A third hypothetical theory resulting from the comparison of our results with previous research may lie in measurement inaccuracies. It might be possible that the number of electrodes provided by Emotive Insight was not sufficient. If such is the case, other popular equipment, such as Muse or Neurosky, would automatically be disqualified for investigating our aim. Alternatively, within this third hypothesis, the algorithms that internally calculate the variables offered by Emotive Insight might not function well in discerning the differences between the two experimental conditions that we examined in this study. If this last were true, and given the success of the equipment in measuring different experimental conditions in other cases, it would favour the fact that Emotiv Insight is better suited for assessing the electrical activity of the brain regarding other physical activities [
16]. Finally, in relation to this third hypothesis, it would also be possible that ‘too much’ is happening in the brain during the 10 min duration of each experimental condition, even if the participant is fully concentrated on the executed activity. If such is the case, altering the experiment by counterintuitively providing shorter timeframes for each experimental condition would maybe lead to more accurate results instead of the opposite.

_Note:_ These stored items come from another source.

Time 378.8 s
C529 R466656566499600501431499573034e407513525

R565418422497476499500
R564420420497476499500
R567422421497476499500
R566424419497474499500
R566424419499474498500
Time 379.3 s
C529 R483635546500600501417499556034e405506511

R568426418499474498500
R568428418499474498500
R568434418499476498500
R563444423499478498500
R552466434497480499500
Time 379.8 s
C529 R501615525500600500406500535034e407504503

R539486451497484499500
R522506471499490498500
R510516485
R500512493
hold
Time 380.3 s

In summary, while we were unable to find statistically significant differences in the electrical activity of the brain between music improvisation and sight-reading, the trends found in the quantitative data, the methodological triangulation pursued by our analysis of self-reported qualitative data, and the extant research [
10,
12,
14,
15] concurrently suggest the existence of such differences. In addition, the variable ‘excitement’ offered by the Emotiv software is hypothesised to be the most accurate tool to measure such possible differences among the involved variables. Furthermore, we have discussed different alternatives for explaining our results that regard the limitations of Emotiv Insight, the particular characteristics of the selected participant in this study, and the experimental conditions. The limitations of this study are partly shared with case studies [
18], as it is impossible to make generalisations with a limited, non-randomised sample and by the small number of repetitions of the experimental conditions in the present study. However, these limitations are partly compensated by the superior control of confounding variables and the suitability of the sample provided by the selection of an information-rich case [
20,
21]. Additional limitations to our results are discussed as stemming from the method for measuring the activity of the brain. Indeed, we argue that fMRI might be more suited for our purpose in the present study, or that the variables offered by the Emotiv software might be of insufficient quality for discrimination under our experimental conditions.

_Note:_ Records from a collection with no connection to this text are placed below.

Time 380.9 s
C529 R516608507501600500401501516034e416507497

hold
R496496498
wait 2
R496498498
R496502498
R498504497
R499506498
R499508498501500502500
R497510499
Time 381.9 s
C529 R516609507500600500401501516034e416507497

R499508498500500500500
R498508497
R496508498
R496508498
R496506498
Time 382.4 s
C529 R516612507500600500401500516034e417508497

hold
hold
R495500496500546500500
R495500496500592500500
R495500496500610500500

Despite the aforementioned limitations, the results of this study provide preliminary evidence on the possibilities of using EEG, Emotiv software, and Emotiv Insight hardware for measuring the brain activity between different musical activity conditions. Moreover, the qualitative results and the quantitative trend found in relation to the increased excitement during the improvisation experimental condition (albeit not statistically significant) supports the value of improvisation in music education; pursuing activities that increase student excitement would help in developing engagement and motivation in similar cases [
29]. On the contrary, while score-reading is typical in instrumental music education contexts, improvisation is not traditionally a part of one-to-one instrumental music tuition [
30]. Furthermore, we hypothesise that the typical absence of improvisation in the education of western classical music instrumentalists historically may contribute to the traditionally high abandonment rates of instrumental music education [
31].
Further research in this area is needed and, in view of our discussion, may rely on replicating this study with a higher number of participants and/or experimental instances, comparing fMRI and EEG data in relation to the examined experimental conditions, or trying another PEEGT and/or another variable in the measurement of EEGs.